Multi-objective optimization

Another note multi-objective optimizations:

From experience as well as mid-level understanding of optimization in general, having multiple optimizations targets is always tricky (but depending on the use case not unsolvable).

If you really wanna keep the goals separate, then comparing solutions to your issue can only be done by strict comparison (e.g. plan A is better than B if it has lower cast AND risk). More technically, you stick to the Pareto Front.

However this often steals you quite some potential, since massive improvements in one metric might result in slight disadvantages in another metric (e.g. you might be able shave of 90% cost by increasing the risk by 5%). Now most people would intuitively decide to take the risk here. So how do you balance the two metrics? What's often done is a linear combination (like total = A * risk + B * cost, A and B being tuning parameters). This obviously has its own issue (like all metrics must "scale" in the same linear way, tuning parameters are tricky to get right).

Also see Multiple-criteria decision-making.

liurenjie1024 commented 2 years ago

Also some other problems with egg:

  1. cascades optimizers is not just enumeration of equivalent logical/physical plans, it has some techniques for branch-bounding, e.g. skip alternatives with higher cost
  2. Some algorithms may need to customize memo data structure, such as materialized view matching algorithm: https://dl.acm.org/doi/abs/10.1145/1066157.1066179
mingmwang commented 2 years ago

Nice discussion!

I see many people raised the points to build the volcano/cascades style planner for DataFusion, either on Egg or to build from scratch.
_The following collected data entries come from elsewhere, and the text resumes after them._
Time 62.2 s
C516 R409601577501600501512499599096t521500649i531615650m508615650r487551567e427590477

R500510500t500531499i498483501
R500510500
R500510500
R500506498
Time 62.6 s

To implement a cascades style planner, usually there are three parts: 1: The optimizer framework, including the memo structure which consists of group of expressions, the search and prune tasks, duplicate detection etc. 2: Rule sets consist of the transformation rules and implementation rules. 3: Cost model, stats estimation.
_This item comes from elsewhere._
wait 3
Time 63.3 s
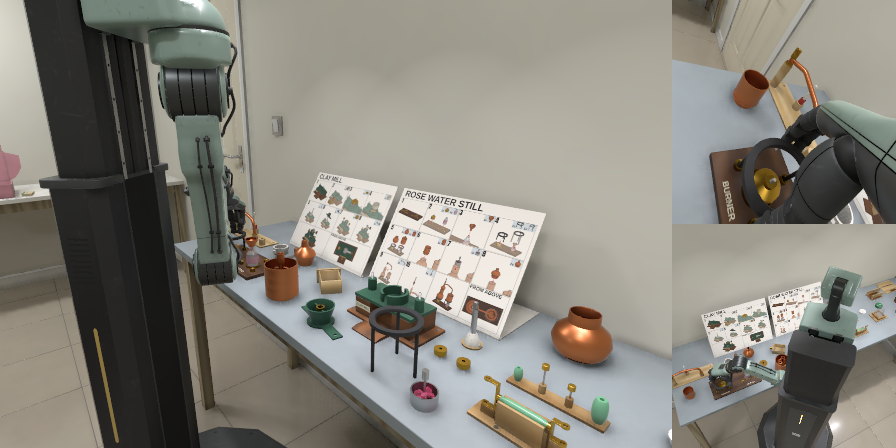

The whole search and prune algorithm is performed by the specific tasks. It defines five different types of optimization tasks: Group Optimization; Group Exploration; Expression Optimization; Input Optimization; Rule Application.

image

Compared to a traditional heuristic planner, a cascades style optimizer is much more complex. But the most difficult and challenge work is in the Part 3, the stats estimation. Even we can collect all the necessary stats like rows counts, cardinality and histogram for all the columns, make them correct and up to date, it is still hard to derive the correct stats from bottom leaf operators(table scan) to the top operators. There are many papers regarding stats estimation, lot of maths and magic.
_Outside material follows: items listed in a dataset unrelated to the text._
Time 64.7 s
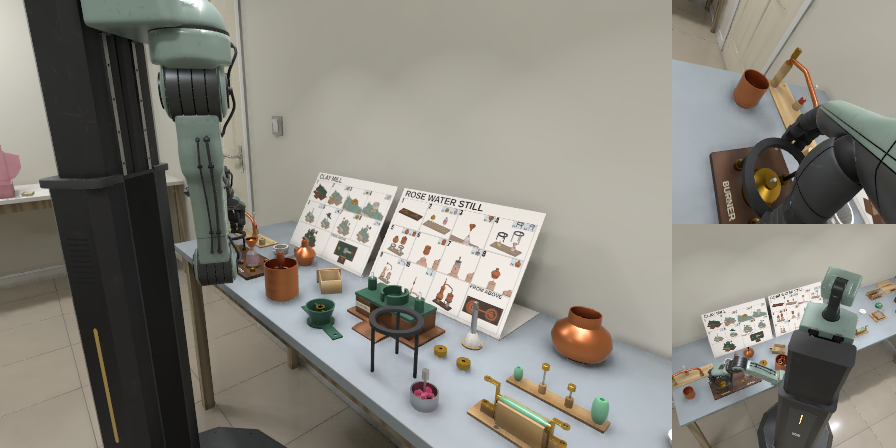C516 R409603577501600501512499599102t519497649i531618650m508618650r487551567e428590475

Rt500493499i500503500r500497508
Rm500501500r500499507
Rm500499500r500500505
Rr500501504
And in production, the cascade style optimizer is also hard to triage and debug, because of the complexity of the search space, the unreliable stats, or just because there is some bug in the rule.implementation, it is hard to debug and figure out why the planner choose such a plan.

Because of the unreliable stats, it is hard to come up with a real optimal plan before execution. Some other engines take another approach and try to adaptively adjust the execution plan in runtime, SparkSQL's AQE is an example. Another example is Snowflake's adaptive aggregation operator placement: https://patents.justia.com/patent/20210089533 It is not that general but the adaptive execution can solve the major physical plan selection problem.

Today, some open source Query/DB engines had implemented the volcano/cascades optimizer like Apache Calcite, Greenplum Orca. They take many years to make them solid and mature. For Apache calcite, most engines just leverage Calcite as a SQL parser and heuristic planner, Hive try to leverage Calcite to implement an CBO optimizer, but I don't think it is a success story.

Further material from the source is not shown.